Had the first study been the only study of the three-drug protocol, one might have said that the science was inconclusive. But a second study was published two years later, and its findings were far less subject to dispute. In the second study, researchers examined execution logs in California. California’s expert had testified that the effects of sodium thiopental were well understood. Within sixty seconds of receiving the overdose, “over 99.999999999999% of the population would be unconscious,” the state’s expert stated, and “virtually all persons [would] stop breathing within a minute.” But when researchers examined the logs from California’s eleven executions by lethal injection, they found that this was not the case. In six of the eleven cases — 54% — the logs showed that the prisoner “continued to breathe for up to nine minutes after thiopental was injected.”

This was alarming not only because it showed that the state’s expert was wrong, but also because it suggested that the prisoners had died torturous deaths. In the absence of a trained professional assessing anesthetic depth, the cessation of breathing provides a rough proxy for adequate anesthesia. Thus, the fact that over half the prisoners continued breathing was an ominous sign that they had not been fully anesthetized prior to injection of the drugs that would cause slow suffocation and cardiac arrest. Executioners had recorded prisoners’ vital signs, but had not understood what they meant.

California’s execution logs revealed another problem as well: the same six prisoners who continued to breathe did not go into cardiac arrest after injection of the third drug, potassium chloride, which the state’s expert had said would kill within two minutes. Given the massive dose of potassium chloride, how could this possibly be? The answer was one of the “profound physiological derangements” that no one saw coming, at least not until researchers documented it: the bolus dose of sodium thiopental had depressed circulation so dramatically that it blunted the bolus dose of potassium chloride. Prisoners’ hearts raced in response to the potassium chloride, but not enough to induce cardiac arrest, leaving them to die by slow suffocation from the paralytic instead.
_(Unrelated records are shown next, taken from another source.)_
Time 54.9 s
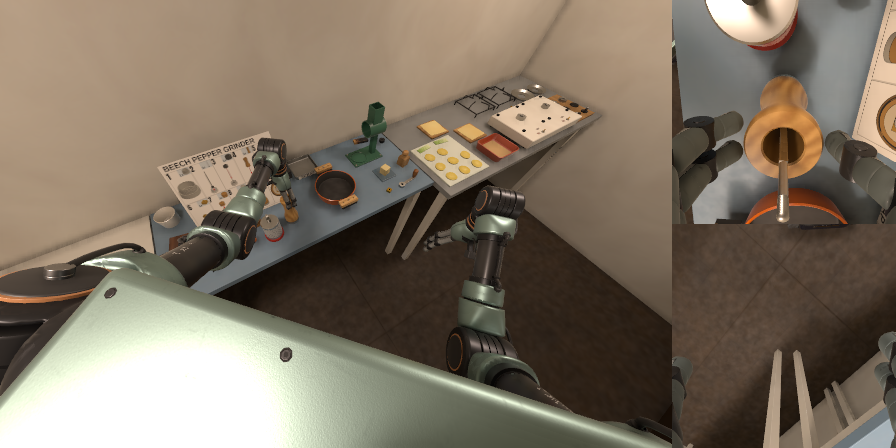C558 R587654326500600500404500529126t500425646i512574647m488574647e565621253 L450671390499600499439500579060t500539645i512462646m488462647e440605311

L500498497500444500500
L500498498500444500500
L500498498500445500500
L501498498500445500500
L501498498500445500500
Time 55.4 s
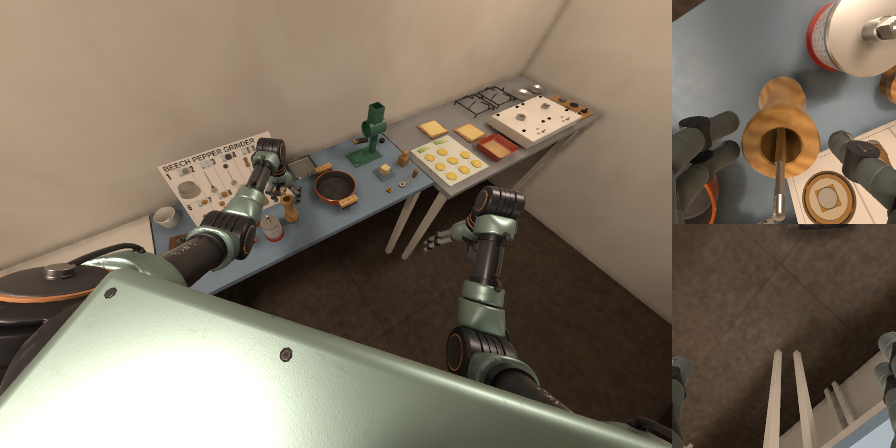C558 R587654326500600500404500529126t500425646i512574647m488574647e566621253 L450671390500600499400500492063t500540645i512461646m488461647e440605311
The findings from California’s execution logs led a federal court to invalidate the state’s lethal injection protocol in 2006. “The evidence is more than adequate to establish a constitutional violation,” the court stated, noting that it was “impossible to determine with any degree of certainty whether one or more inmates may have been conscious during previous executions or whether there is any reasonable assurance going forward that a given inmate will be adequately anesthetized.” The governor has since declared a moratorium on executions in the state, and it remains in place today.
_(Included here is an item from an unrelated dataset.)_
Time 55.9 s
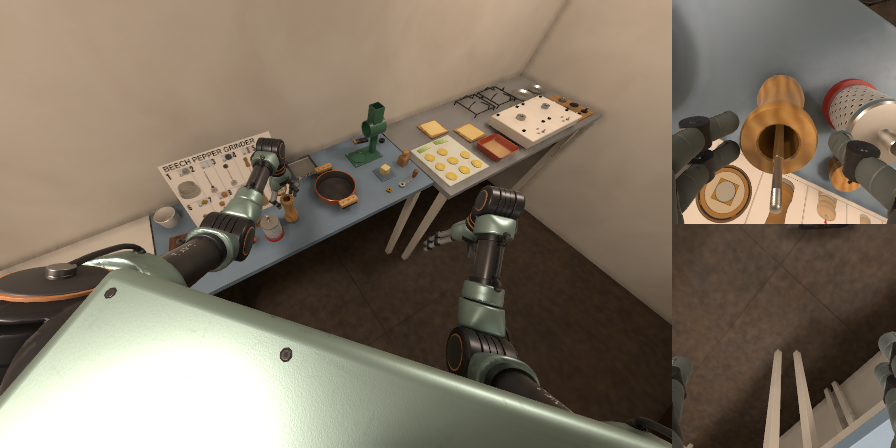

Looking back, it’s fair to say that for the first 30 years of lethal injection, states used a three-drug protocol without understanding how it actually worked. State experts made claims and stated them with confidence, but what they said didn’t turn out to be true. Sodium thiopental didn’t do what states said it would do, and potassium chloride didn’t do what states said either — largely because no one accounted for the possibility that a bolus dose of the first drug would blunt the bolus dose of the third. States had no idea what their toxic drug combinations would actually do. They were slowly suffocating prisoners to death, and they didn’t have a clue.